Thursday, December 15, 2011

To Animals

O' Noble Cat!

O' noble Cat, nine times blessed, do tell:
How dost thou lick thy balls in times as fraught as these
With draught, famine, flood and fire? How canst thou be
So dedicated to thy morning wood? Man has let his
Wander to the ends of Earth but not as yet can he
Do with his tongue what thou canst do with thine.
O noble Cat, if I but could, you know I would lick mine.



Tea at Ate

‎- '...Sooner or later, Mister Alligator,
They'll all make a line
- A sign of the time - And walk on down
Right into your mouth, past all of your teeth
Move along your spine,
Till they hit at the last, the end of the road,
And you shit them all out! An insufferable load
That thought that you were...that...Oh this, and that...'

- 'Be quiet, Mister Cat!'


Genesis

The bird that sat
Sneezed at last, and it was as if
The tree had shuddered - but had not really!
The snake that slithered round and round the massive trunk
Slipped and fell upon the ground with a sudden thud.
A sound was heard: the fluttering of wings, and other things
A creature besides, far away, singing.
An elephant lumbered its hungry way across the plain
And everything else was much the same.
But somewhere, up there, behind the starry skies
A lot of gossip going on, back and forth, about right and wrong.



O' Bed

O' Bed! You lusty old fool!
In whose soft embrace all foolish dreams come
True!
In sleep, when I all moral thought suspend,
What lechery
Wilt thou not for me portend!
My Mattress Mistress, Misfit I
Ready to come and ready to die.



For Sale...But Not Worth It!

O' you and I, we sell ourselves short,
Afraid of advertising false; furious,
When the would-be buyer falls for our honest pitch
And leaves us there upon the shelf,
And shuffles off in search of shit.
Come, we shall our curious talent mourn
And call a Heart a Spade.


Mice

We tried to be modest...we did!
But you were such a bad person
That we collectively decided
To rub it, our brains, in your face
And to not even rhyme;
But be better and more interesting
Than you could ever hope to be.
To be sublime,
To steal your first born from its mother's womb,
And leave a ticking time bomb in its place;
Your wife, your cocoon, your analgesics,
Your total and complete inability to perform...
(We got your girlfriend off two stops back by the way)
There she is, back there, alone, on the platform.
Tell her where you've been...go on,
If you have the balls...tell her
What's wrong...




Talent? Addiction?

Bottle full of sound.

Drunk.
Throwing up a melody:
Dehydrated dissonance;
Hungover on a Tuesday.

Rehab around the corner;
And I have found a corner.
Somewhere to belong;
Never sing another song!

But the bottle full of sound...
Drunk!

6 Comments:

At January 24, 2012 at 12:01 PM , Anonymous Anonymous said...

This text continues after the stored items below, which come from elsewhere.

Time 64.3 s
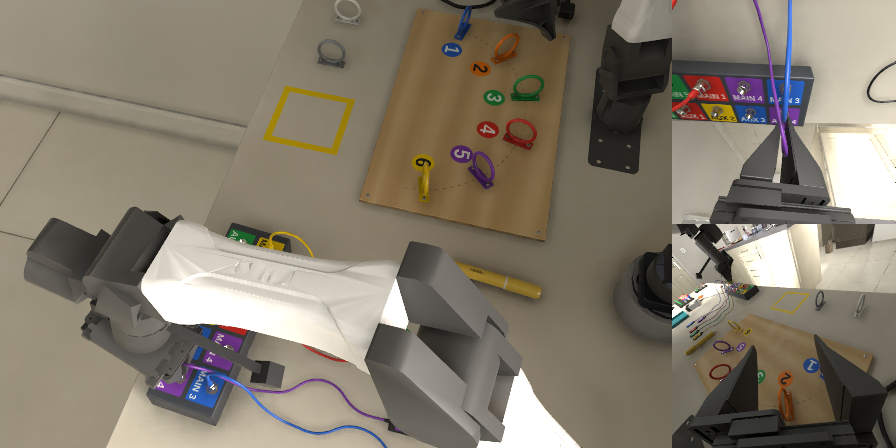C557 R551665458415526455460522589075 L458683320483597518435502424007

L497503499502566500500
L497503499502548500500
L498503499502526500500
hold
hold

Meow. catawampus across the Whisker willow. day in and day out. to wax eloquent and fellate feline.

_ reluctantly fellatious. willingly feral. delightfully yours

 
At February 18, 2012 at 11:38 AM , Blogger Amna I. Mehmood said...

Genesis. like.

 
At February 21, 2012 at 7:18 AM , Blogger Duck said...

these were all originally facebook statuses i updated that i then decided were actually poems.

 
At May 20, 2012 at 8:53 AM , Blogger Duck said...

O' Life,
May I smell your flower?
Take a sip from the cool, blue snifter of your hour?
Wear on my neck, in the suprasternal notch,
The scent of your summer shower?

And if not,
Then what about your crotch?
Or your bottom? After all, that has captivated me
Since I was but a tot.
So taut. So turgid. Ridiculously wrought
Rock-bottom, here I come.

 
At September 16, 2013 at 2:52 AM , Anonymous Anonymous said...

great blog! and such a beautiful poetry too. visit my blog zulfasapiimut.blogspot.com from Indonesia :))

 
At February 10, 2014 at 12:20 PM , Blogger Riklegaree said...

There is much to digest here; but you are thinking aloud with words; and i admire this. Hope you don't object my nosiness. Rik.